Hal itu disampaikan Andi Rosman saat menghadiri Rapat Paripurna VI, Pembicaraan Tingkat I DPRD Kabupaten Wajo, Masa Persidangan I Tahun Sidang 2026/2027 di Gedung DPRD Wajo, Selasa (15/9/2026) malam.

Dalam rapat tersebut, Bupati menyampaikan jawaban Pemerintah Kabupaten Wajo atas pemandangan umum tujuh fraksi DPRD terhadap tiga rancangan peraturan daerah (Ranperda) yang diajukan pemerintah.



Ketiga Ranperda itu meliputi Rancangan APBD Kabupaten Wajo Tahun Anggaran 2027, perubahan atas Peraturan Daerah Nomor 6 Tahun 2023 tentang Pajak Daerah dan Retribusi Daerah (PDRD), serta Ranperda tentang Perusahaan Perseroan Daerah Wajo Energi Jaya.

Andi Rosman terlebih dahulu menyampaikan apresiasi kepada seluruh fraksi DPRD atas dukungan, masukan dan saran yang diberikan terhadap ketiga Ranperda tersebut.

Menjawab pandangan Fraksi NasDem mengenai penurunan target pajak daerah, Andi Rosman mengatakan penyesuaian dilakukan berdasarkan evaluasi terhadap realisasi penerimaan tahun berjalan.



Salah satu yang menjadi perhatian adalah Pajak Barang dan Jasa Tertentu (PBJT) atas jasa tenaga listrik.

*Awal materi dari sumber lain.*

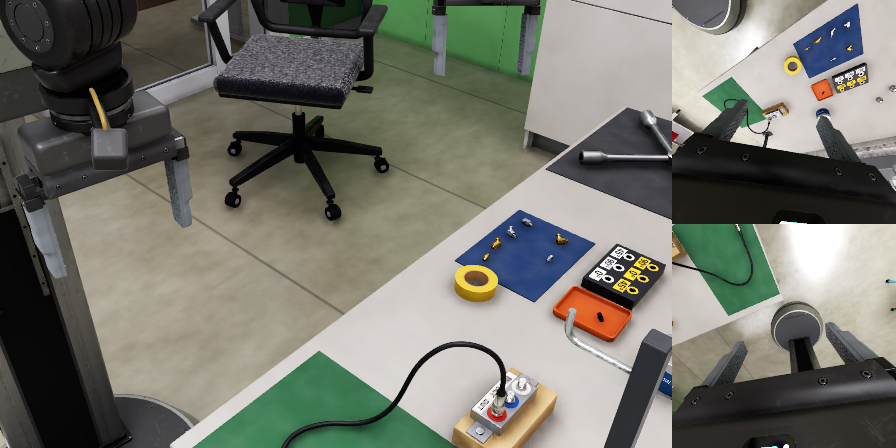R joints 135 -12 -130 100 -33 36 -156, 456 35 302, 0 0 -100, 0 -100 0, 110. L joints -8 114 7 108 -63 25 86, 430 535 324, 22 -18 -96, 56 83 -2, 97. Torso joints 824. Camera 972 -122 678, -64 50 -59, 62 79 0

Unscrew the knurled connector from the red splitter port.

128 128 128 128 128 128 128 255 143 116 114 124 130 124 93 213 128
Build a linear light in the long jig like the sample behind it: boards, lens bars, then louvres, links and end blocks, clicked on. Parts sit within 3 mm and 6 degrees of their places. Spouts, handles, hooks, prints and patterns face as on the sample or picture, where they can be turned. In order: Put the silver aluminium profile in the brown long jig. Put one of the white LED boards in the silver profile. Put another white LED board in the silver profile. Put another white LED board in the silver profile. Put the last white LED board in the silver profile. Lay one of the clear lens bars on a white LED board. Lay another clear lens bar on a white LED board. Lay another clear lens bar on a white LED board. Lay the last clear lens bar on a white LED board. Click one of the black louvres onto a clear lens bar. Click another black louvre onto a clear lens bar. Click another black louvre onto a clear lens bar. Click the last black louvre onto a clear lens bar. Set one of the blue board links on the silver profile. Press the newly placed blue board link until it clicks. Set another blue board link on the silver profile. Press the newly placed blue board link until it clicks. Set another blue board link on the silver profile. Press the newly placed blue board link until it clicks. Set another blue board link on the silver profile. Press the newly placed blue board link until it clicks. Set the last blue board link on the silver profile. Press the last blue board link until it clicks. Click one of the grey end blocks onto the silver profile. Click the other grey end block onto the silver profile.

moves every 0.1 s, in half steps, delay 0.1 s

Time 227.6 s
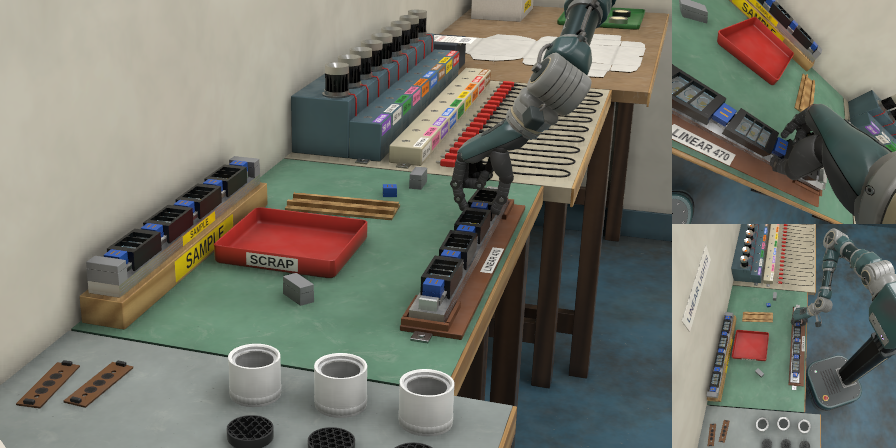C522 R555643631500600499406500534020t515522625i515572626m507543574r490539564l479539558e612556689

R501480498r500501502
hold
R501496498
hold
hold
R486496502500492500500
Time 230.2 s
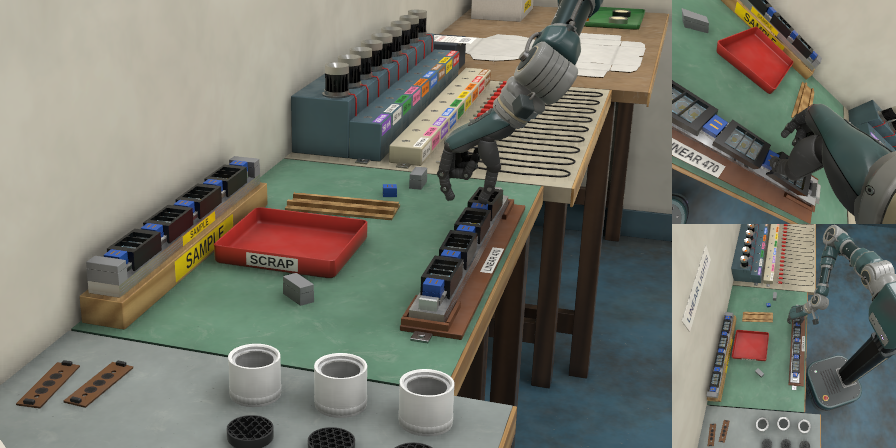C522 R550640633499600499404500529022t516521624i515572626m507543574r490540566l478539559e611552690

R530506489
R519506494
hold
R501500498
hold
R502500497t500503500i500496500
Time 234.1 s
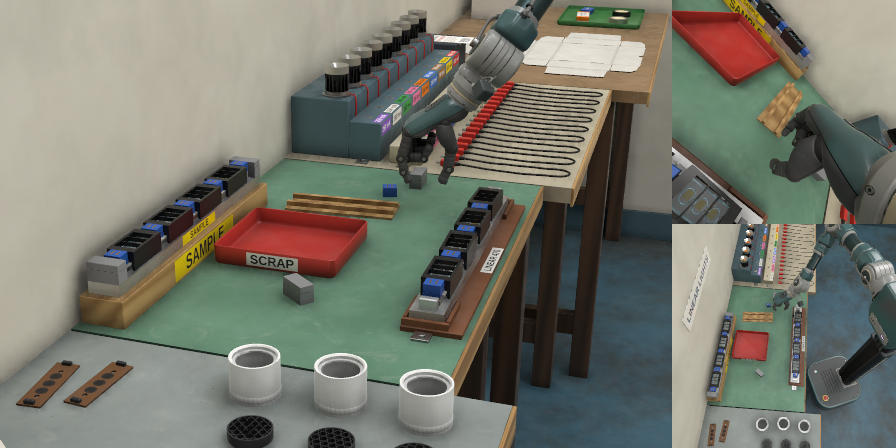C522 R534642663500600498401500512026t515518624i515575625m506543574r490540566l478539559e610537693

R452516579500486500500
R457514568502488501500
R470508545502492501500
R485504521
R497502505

Pada 2026, sektor tersebut ditargetkan memberikan peningkatan penerimaan sekitar Rp5 miliar.

Namun, berdasarkan evaluasi sementara, pertumbuhan penerimaan diperkirakan hanya berada pada kisaran Rp2 miliar hingga Rp2,5 miliar.

"Karena itu, target tahun 2027 disesuaikan dengan potensi penerimaan yang realistis," kata Andi Rosman.



Meski target disesuaikan, Pemkab Wajo memastikan upaya meningkatkan PAD tetap berjalan. Salah satunya melalui digitalisasi dan intensifikasi pemungutan pajak daerah.

Andi Rosman menyebut pemerintah menargetkan pembayaran pajak daerah melalui QRIS dan kanal digital mencapai 70 persen bagi wajib pajak restoran dan hotel kategori mikro-menengah pada 2027.

"Ini menjadi salah satu langkah yang direncanakan untuk meningkatkan efektivitas pemungutan sekaligus memperkuat basis penerimaan daerah," ujarnya.



Terkait perubahan Perda PDRD, pemerintah daerah akan mempertimbangkan peningkatan PAD tanpa mengabaikan kemampuan ekonomi masyarakat.

Andi Rosman menegaskan setiap perubahan yang menyangkut objek, subjek, tarif dasar pengenaan maupun mekanisme pemungutan pajak dan retribusi akan didasarkan pada kajian yang tepat.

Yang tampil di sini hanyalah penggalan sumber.